De acordo com os dispositivos acima mencionados os fornecedores de produtos são legalmente

responsáveis pelos vícios de adequação dos produtos que comercializam durante dois

diferentes prazos: 30 ou 90 dias. O prazo e o início deste depende da existência ou não de

garantia contratual dada pelo fabricante e da natureza do produto (produto durável ou não

durável).

No caso dos produtos fabricados pela ré o prazo da garantia legal é de 90 dias, visto que estes

produtos são duráveis, pois não se exaurem no primeiro ou nos primeiros usos.

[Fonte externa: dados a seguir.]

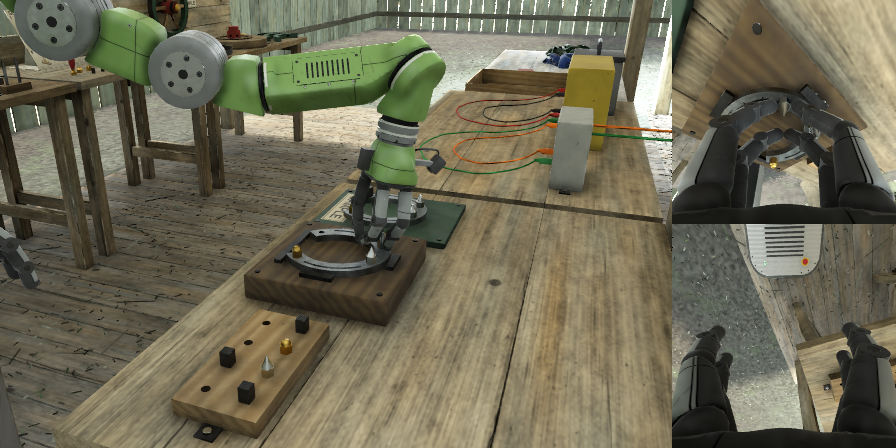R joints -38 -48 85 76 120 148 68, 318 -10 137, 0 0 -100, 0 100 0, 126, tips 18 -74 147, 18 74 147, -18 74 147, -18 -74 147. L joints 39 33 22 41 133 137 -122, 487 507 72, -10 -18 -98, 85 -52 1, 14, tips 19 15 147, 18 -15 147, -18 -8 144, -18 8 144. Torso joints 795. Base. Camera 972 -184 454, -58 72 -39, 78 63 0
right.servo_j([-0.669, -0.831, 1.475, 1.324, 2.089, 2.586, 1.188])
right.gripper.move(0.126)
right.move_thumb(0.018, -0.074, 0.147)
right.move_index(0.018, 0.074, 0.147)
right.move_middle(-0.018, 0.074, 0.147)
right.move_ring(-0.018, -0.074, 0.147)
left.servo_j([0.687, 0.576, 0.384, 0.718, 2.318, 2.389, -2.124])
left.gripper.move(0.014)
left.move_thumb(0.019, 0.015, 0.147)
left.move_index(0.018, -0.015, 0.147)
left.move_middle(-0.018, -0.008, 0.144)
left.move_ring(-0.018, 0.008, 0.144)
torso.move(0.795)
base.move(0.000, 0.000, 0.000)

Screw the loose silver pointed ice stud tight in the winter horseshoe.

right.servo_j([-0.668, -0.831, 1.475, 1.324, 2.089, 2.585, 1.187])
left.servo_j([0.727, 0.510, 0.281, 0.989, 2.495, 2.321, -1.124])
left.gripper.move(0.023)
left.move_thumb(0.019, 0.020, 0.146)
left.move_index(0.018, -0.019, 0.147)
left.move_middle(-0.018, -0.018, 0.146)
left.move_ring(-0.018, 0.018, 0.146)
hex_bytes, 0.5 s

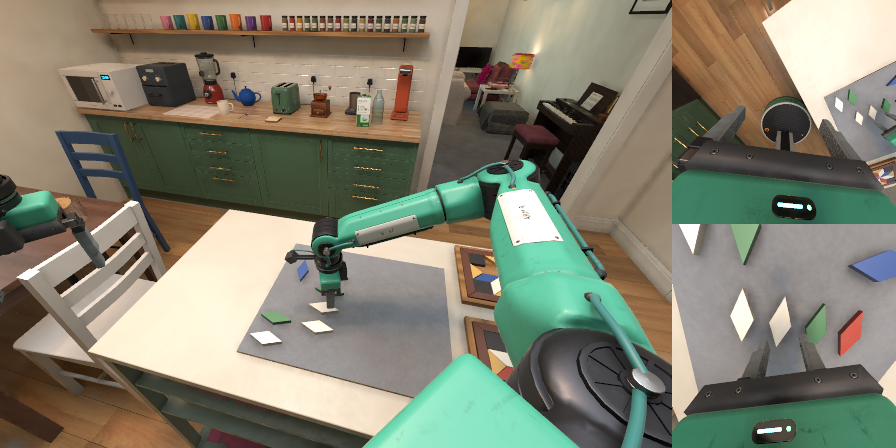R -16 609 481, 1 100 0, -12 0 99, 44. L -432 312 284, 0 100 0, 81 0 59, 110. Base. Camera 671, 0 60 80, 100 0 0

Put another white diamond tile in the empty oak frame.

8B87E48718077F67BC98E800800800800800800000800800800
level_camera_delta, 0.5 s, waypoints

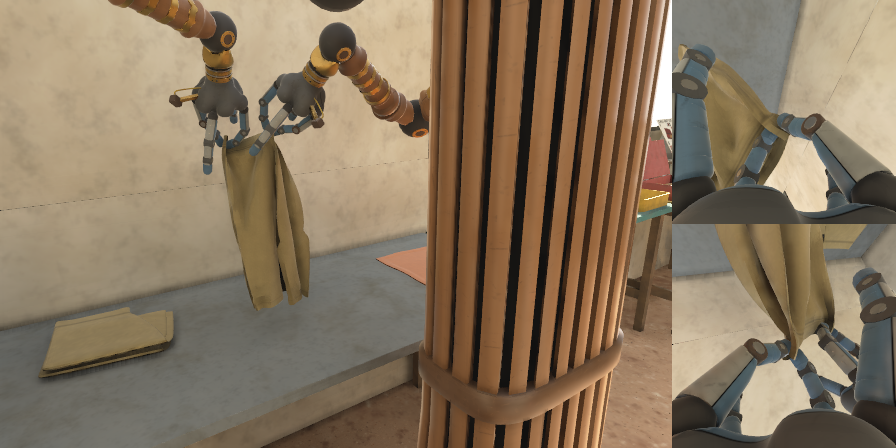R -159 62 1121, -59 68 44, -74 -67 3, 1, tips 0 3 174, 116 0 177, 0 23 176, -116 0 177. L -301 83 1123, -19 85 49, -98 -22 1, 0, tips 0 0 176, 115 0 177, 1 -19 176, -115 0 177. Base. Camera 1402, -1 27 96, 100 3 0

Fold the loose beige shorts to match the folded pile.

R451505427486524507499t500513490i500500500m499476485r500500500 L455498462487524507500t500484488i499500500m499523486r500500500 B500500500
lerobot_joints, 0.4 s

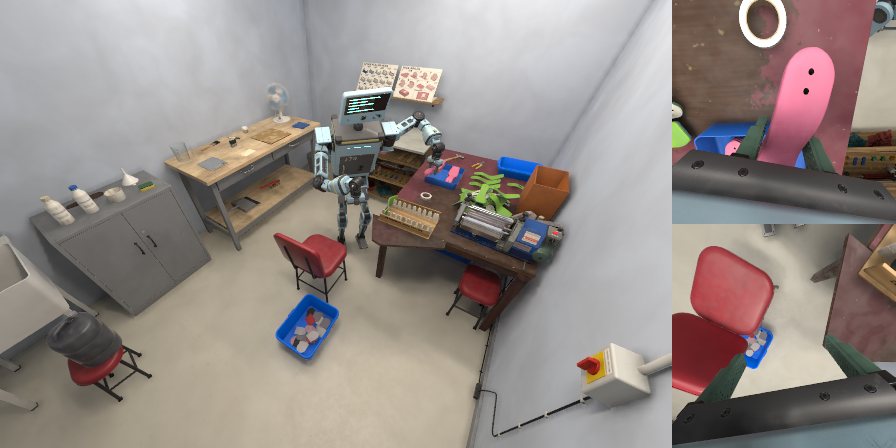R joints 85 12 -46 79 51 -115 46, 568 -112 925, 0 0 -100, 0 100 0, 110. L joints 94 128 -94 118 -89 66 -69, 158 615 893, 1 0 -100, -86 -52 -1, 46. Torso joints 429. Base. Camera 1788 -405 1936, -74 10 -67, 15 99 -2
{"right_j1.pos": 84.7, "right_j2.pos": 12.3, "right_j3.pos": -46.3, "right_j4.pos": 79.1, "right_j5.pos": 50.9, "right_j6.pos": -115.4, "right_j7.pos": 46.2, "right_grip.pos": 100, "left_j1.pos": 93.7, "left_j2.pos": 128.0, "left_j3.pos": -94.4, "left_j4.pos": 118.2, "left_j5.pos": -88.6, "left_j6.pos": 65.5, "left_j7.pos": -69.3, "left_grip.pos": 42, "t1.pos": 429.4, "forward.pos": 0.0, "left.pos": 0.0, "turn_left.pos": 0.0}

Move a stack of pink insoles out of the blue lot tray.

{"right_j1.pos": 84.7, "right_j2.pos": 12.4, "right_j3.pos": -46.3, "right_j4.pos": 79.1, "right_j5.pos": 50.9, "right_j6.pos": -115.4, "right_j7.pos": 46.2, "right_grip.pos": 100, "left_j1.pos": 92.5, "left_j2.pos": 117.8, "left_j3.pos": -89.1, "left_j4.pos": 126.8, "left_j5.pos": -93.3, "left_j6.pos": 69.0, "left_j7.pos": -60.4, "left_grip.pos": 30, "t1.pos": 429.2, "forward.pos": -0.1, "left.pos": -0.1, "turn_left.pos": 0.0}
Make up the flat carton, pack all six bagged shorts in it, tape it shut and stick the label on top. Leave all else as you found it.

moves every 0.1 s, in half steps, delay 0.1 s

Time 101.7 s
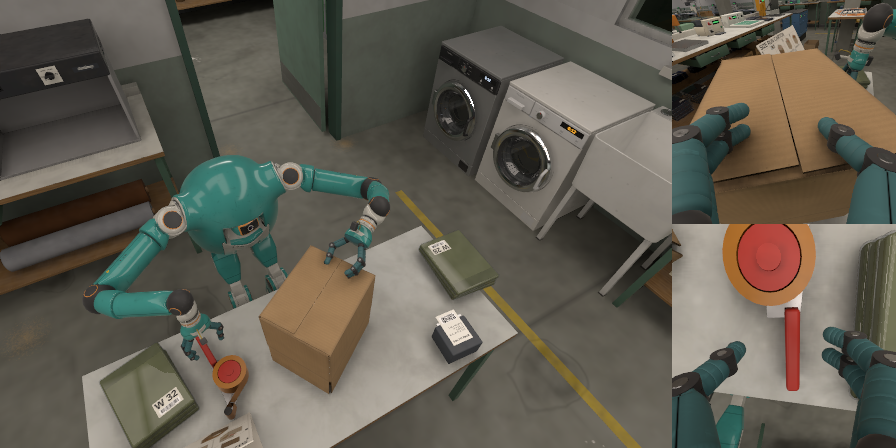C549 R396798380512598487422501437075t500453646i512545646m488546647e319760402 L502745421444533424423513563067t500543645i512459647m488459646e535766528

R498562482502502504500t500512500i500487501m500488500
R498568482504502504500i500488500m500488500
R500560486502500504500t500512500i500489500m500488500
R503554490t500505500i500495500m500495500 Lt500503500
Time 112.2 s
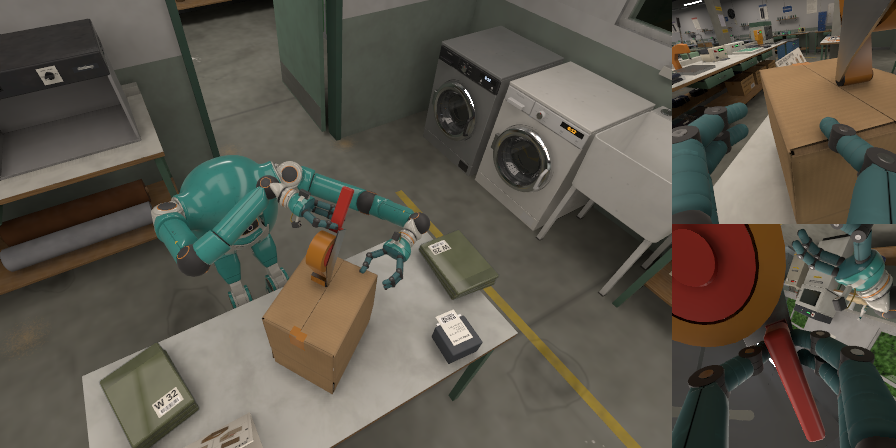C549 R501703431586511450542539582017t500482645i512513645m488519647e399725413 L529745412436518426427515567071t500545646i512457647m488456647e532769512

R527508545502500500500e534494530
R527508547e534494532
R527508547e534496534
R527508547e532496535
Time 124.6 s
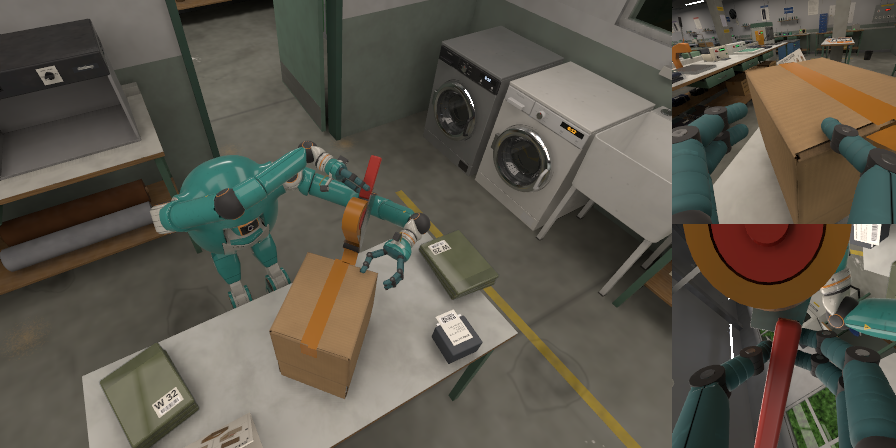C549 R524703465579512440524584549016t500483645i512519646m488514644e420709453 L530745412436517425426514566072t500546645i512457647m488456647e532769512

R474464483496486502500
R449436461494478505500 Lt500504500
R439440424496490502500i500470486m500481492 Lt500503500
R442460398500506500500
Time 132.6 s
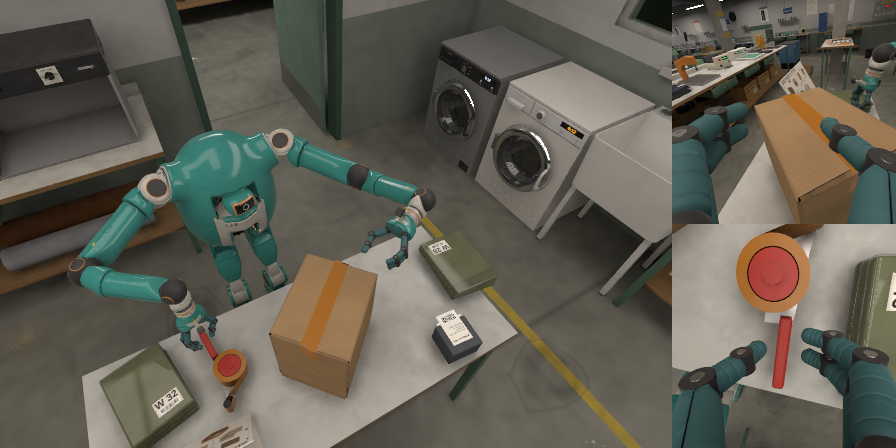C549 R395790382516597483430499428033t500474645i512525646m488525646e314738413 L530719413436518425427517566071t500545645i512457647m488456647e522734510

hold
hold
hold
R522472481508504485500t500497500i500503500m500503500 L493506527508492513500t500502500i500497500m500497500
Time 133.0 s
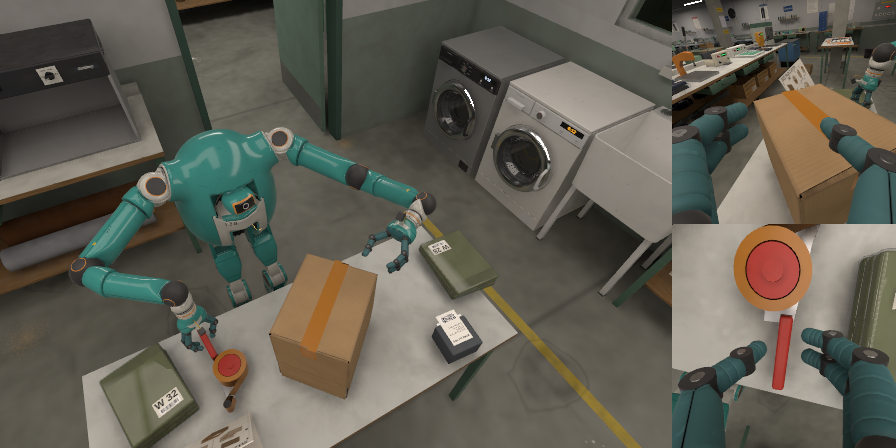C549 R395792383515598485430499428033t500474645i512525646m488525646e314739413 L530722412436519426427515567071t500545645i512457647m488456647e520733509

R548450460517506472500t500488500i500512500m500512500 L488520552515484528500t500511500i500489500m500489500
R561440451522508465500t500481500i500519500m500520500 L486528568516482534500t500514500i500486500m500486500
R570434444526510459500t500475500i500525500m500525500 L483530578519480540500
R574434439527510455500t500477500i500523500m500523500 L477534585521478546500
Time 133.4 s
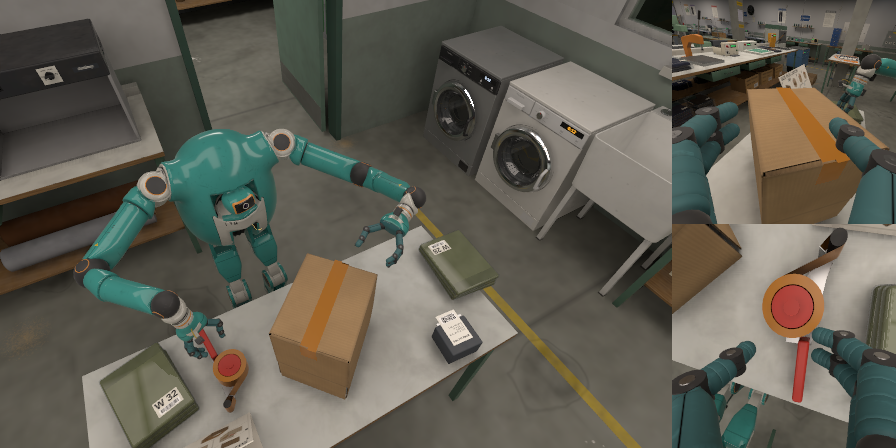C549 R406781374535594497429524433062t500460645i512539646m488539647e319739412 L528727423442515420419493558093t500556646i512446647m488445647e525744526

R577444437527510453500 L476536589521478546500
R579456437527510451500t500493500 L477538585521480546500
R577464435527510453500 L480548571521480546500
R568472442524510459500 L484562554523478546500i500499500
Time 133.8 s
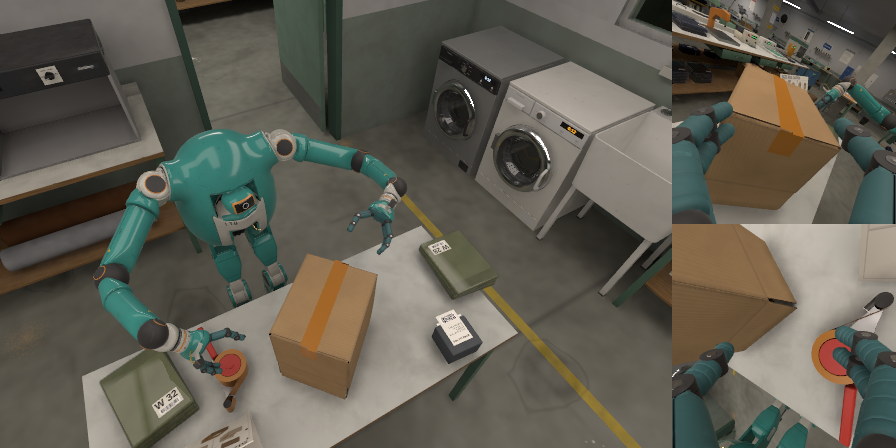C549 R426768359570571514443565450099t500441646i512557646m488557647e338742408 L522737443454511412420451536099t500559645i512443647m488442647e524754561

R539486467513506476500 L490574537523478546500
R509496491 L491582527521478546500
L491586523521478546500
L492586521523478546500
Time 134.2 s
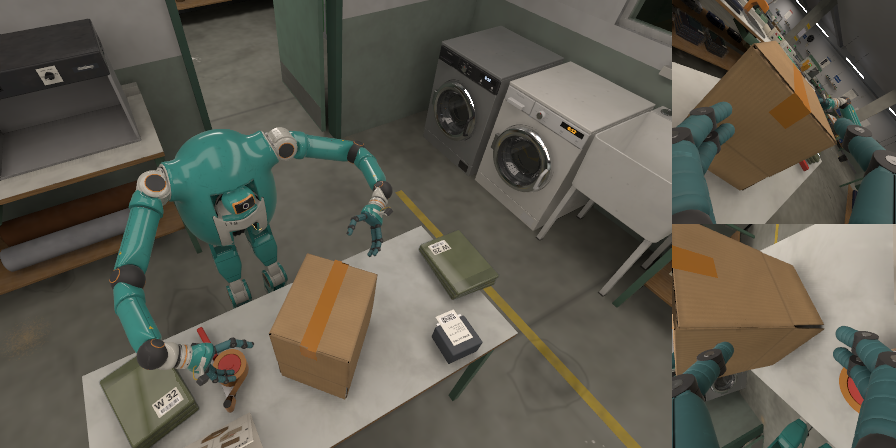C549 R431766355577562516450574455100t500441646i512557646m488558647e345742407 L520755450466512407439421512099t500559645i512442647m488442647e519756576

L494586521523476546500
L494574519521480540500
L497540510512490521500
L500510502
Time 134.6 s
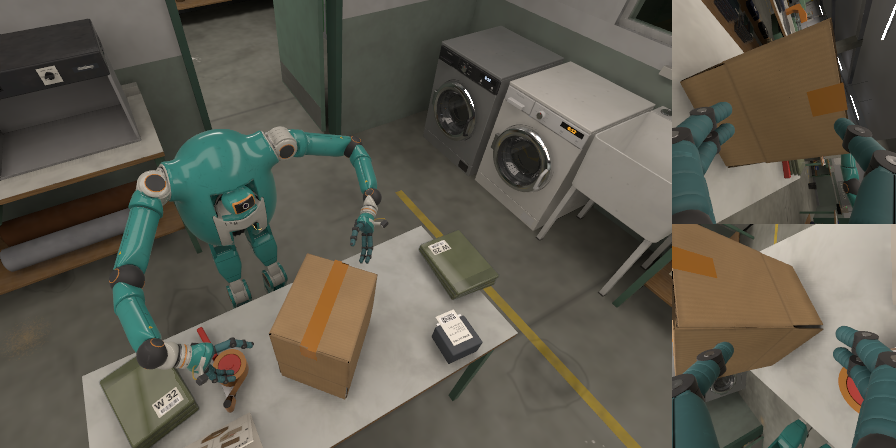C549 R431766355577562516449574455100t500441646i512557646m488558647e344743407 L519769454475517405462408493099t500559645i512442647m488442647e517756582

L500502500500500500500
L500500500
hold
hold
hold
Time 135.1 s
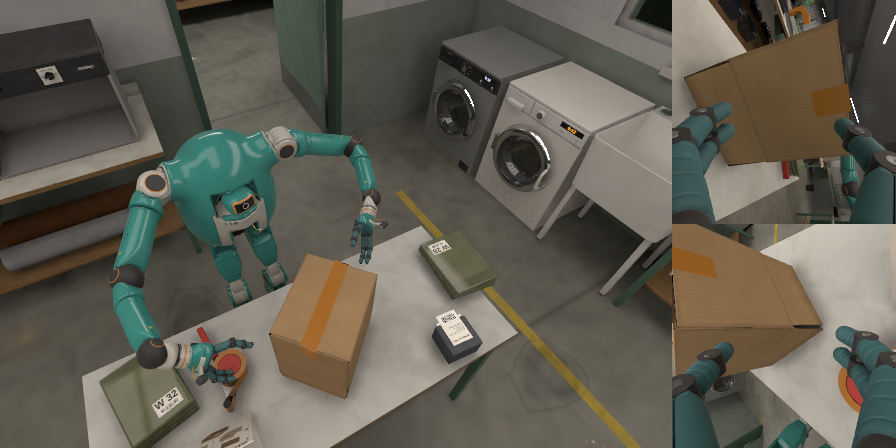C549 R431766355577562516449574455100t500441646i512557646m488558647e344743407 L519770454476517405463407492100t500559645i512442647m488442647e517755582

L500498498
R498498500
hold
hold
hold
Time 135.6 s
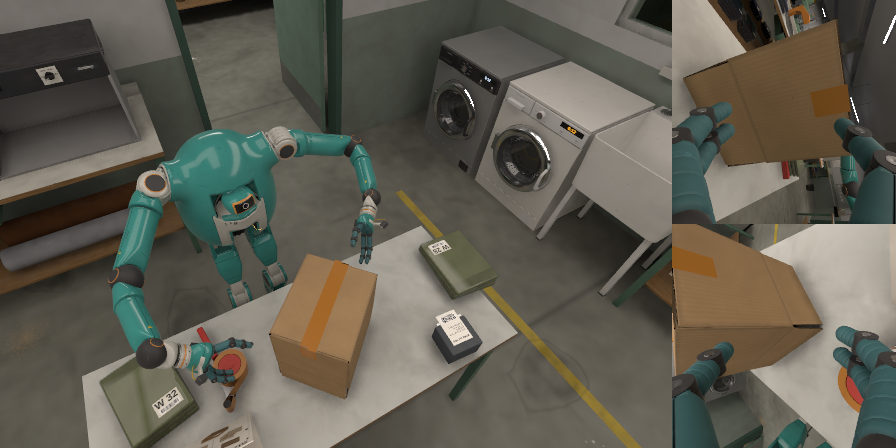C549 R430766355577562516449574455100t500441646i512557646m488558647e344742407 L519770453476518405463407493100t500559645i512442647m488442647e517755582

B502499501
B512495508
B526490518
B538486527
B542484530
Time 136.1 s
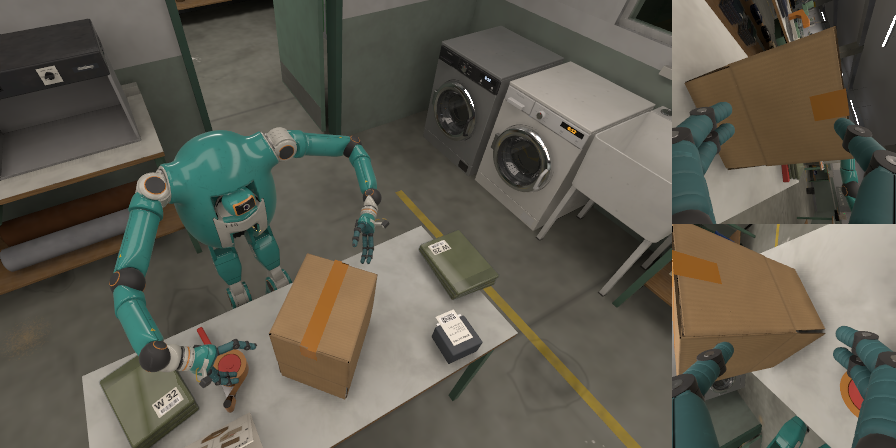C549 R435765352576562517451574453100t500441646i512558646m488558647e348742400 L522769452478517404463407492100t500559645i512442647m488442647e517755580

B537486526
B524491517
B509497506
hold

Existindo a garantia contratual para o produto o prazo legal de 90 dias (a garantia legal)

somente começará a fluir, em regra, assim que terminar o prazo da primeira, isto se a

abrangência das garantias for igual (como ocorre na hipótese tratada no item anterior) ou, não

sendo, a garantia contratual e a legal não forem utilizadas durante o prazo da primeira ou

somente for utilizada a garantia contratual.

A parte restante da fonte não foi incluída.